2018-04-11 09:57:52 INFO ShutdownHookManager:54 - Shutdown hook called
2018-04-11 09:57:52 INFO ShutdownHookManager:54 - Deleting directory /tmp/spark-d5813d6e-a4af-4bf6-b1fc-dc43c75cd643
Below is image of my docker file.
Error trace suggest that something in docker i have triggered with command "docker".
dockerfile
I was running into this issue. It is related to the docker image ENTRYPOINT. In spark 2.3.0 when using Kubernetes there now is an example of a Dockerfile which uses a specific script in the ENTRYPOINT found in kubernetes/dockerfiles/. If the docker image doesn't use that specific script as the ENTRYPOINT then the container doesn't start up properly. Spark Kubernetes Docker documentation
in you Dockerfile use ENV PATH="/opt/spark/bin:${PATH}" instead of your line.

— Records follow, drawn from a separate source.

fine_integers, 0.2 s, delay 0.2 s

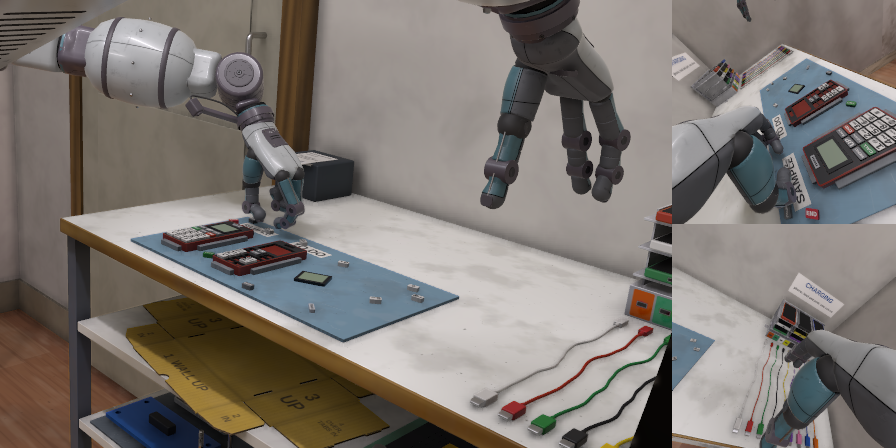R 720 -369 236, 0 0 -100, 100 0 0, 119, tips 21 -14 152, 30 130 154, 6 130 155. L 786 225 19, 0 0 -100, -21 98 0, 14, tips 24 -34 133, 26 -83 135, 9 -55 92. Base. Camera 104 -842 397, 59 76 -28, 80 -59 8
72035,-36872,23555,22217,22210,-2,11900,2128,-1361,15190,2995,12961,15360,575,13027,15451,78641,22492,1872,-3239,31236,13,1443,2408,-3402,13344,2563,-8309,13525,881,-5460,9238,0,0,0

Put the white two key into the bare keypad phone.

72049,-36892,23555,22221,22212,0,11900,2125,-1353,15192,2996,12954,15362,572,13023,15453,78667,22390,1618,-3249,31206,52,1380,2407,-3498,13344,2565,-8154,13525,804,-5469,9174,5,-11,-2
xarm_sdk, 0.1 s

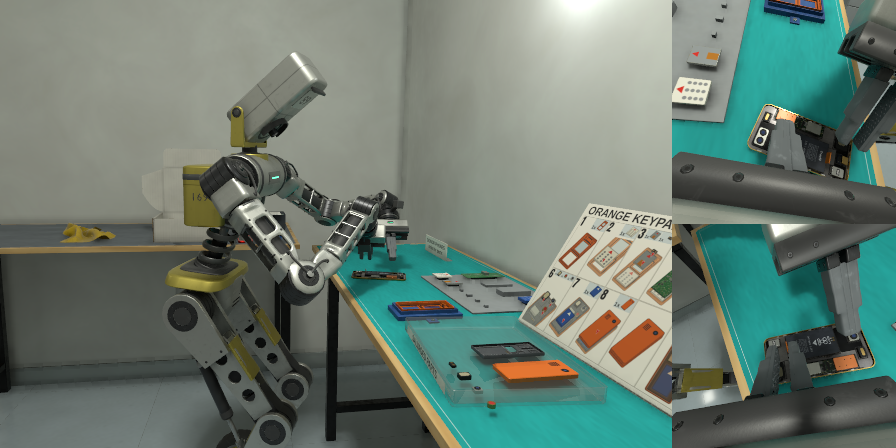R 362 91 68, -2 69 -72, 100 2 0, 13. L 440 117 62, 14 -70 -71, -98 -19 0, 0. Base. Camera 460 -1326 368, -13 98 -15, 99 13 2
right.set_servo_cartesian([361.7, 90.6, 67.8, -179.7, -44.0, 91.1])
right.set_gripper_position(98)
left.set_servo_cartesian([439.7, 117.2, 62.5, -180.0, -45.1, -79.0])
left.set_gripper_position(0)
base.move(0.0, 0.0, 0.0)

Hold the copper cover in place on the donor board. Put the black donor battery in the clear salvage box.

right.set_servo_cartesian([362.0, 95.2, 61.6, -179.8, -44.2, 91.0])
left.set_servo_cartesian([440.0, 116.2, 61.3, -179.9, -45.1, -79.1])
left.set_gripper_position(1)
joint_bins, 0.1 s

Is it possible for you to login into the container using
#>docker run -it --rm docker.io/anantpukale/spark_app:1.3 sh
and try running the main program or command that you want to submit.
Based on this output we can try to investigate further .
along with #hichamx suggested changes with below code worked for me to overcome "exec: \"driver\" issue.
spark-submit \
--master k8s://http://127.0.0.1:8001 \
--name cfe2 \
--deploy-mode cluster \
--class com.oracle.Test \
--conf spark.executor.instances=2 \
--conf spark.kubernetes.container.image=docker/anantpukale/spark_app:1.1 \
--conf spark.kubernetes.driver.container.image=docker.io/kubespark/spark-driver:v2.2.0-kubernetes-0.5.0 \
--conf spark.kubernetes.executor.container.image=docker.io/kubespark/spark-executor:v2.2.0-kubernetes-0.5.0 \
local://spark-0.0.1-SNAPSHOT.jar
Though this gave Error: Exit Code :127 and spark-kubernetes-driver terminated.